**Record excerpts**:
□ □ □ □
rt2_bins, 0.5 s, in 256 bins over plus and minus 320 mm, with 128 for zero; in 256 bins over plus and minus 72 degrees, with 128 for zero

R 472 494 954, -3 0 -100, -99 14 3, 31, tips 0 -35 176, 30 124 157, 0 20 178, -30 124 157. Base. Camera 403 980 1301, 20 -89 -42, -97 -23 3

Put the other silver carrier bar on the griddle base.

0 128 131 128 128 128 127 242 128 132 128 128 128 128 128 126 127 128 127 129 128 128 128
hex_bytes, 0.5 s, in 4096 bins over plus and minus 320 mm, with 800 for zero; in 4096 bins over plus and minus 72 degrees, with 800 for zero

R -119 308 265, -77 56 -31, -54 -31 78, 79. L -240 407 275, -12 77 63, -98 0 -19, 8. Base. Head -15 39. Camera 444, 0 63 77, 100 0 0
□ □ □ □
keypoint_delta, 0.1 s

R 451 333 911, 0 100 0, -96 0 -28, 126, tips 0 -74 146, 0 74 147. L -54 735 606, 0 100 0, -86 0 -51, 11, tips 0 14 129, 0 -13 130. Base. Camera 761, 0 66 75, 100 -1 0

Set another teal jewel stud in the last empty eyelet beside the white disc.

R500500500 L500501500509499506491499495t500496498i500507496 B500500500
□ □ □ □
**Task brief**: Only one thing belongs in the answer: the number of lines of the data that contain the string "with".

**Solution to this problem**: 2